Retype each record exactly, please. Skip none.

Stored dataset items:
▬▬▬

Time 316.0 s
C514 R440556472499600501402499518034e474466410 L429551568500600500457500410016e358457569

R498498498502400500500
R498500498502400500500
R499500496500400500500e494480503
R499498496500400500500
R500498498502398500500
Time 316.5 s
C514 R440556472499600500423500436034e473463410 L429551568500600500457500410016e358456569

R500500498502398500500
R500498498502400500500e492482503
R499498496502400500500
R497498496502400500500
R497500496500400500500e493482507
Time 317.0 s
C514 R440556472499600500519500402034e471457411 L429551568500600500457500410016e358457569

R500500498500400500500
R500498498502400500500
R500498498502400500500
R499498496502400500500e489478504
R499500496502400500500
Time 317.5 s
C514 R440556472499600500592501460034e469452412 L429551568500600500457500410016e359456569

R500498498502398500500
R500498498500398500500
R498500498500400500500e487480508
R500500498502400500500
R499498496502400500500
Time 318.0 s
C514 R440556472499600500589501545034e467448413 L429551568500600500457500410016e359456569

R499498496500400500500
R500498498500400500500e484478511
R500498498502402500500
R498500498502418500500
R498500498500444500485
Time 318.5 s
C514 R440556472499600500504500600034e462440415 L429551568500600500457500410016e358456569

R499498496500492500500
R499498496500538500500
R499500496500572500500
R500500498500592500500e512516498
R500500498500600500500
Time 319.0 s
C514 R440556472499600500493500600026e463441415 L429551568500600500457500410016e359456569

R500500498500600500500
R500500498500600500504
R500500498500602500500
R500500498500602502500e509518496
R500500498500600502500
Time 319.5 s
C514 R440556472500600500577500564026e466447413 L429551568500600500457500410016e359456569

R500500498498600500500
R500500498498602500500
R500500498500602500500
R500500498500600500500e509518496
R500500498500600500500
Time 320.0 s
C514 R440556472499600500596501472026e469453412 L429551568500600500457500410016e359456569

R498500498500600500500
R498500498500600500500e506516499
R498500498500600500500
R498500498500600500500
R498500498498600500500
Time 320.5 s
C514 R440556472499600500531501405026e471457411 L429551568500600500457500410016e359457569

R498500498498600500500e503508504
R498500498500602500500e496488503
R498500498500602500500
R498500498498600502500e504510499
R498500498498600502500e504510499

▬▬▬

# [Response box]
Time 316.0 s
C514 R440556472499600501402499518034e474466410 L429551568500600500457500410016e358457569

R498498498502400500500
R498500498502400500500
R499500496500400500500e494480503
R499498496500400500500
R500498498502398500500
Time 316.5 s
C514 R440556472499600500423500436034e473463410 L429551568500600500457500410016e358456569

R500500498502398500500
R500498498502400500500e492482503
R499498496502400500500
R497498496502400500500
R497500496500400500500e493482507
Time 317.0 s
C514 R440556472499600500519500402034e471457411 L429551568500600500457500410016e358457569

R500500498500400500500
R500498498502400500500
R500498498502400500500
R499498496502400500500e489478504
R499500496502400500500
Time 317.5 s
C514 R440556472499600500592501460034e469452412 L429551568500600500457500410016e359456569

R500498498502398500500
R500498498500398500500
R498500498500400500500e487480508
R500500498502400500500
R499498496502400500500
Time 318.0 s
C514 R440556472499600500589501545034e467448413 L429551568500600500457500410016e359456569

R499498496500400500500
R500498498500400500500e484478511
R500498498502402500500
R498500498502418500500
R498500498500444500485
Time 318.5 s
C514 R440556472499600500504500600034e462440415 L429551568500600500457500410016e358456569

R499498496500492500500
R499498496500538500500
R499500496500572500500
R500500498500592500500e512516498
R500500498500600500500
Time 319.0 s
C514 R440556472499600500493500600026e463441415 L429551568500600500457500410016e359456569

R500500498500600500500
R500500498500600500504
R500500498500602500500
R500500498500602502500e509518496
R500500498500600502500
Time 319.5 s
C514 R440556472500600500577500564026e466447413 L429551568500600500457500410016e359456569

R500500498498600500500
R500500498498602500500
R500500498500602500500
R500500498500600500500e509518496
R500500498500600500500
Time 320.0 s
C514 R440556472499600500596501472026e469453412 L429551568500600500457500410016e359456569

R498500498500600500500
R498500498500600500500e506516499
R498500498500600500500
R498500498500600500500
R498500498498600500500
Time 320.5 s
C514 R440556472499600500531501405026e471457411 L429551568500600500457500410016e359457569

R498500498498600500500e503508504
R498500498500602500500e496488503
R498500498500602500500
R498500498498600502500e504510499
R498500498498600502500e504510499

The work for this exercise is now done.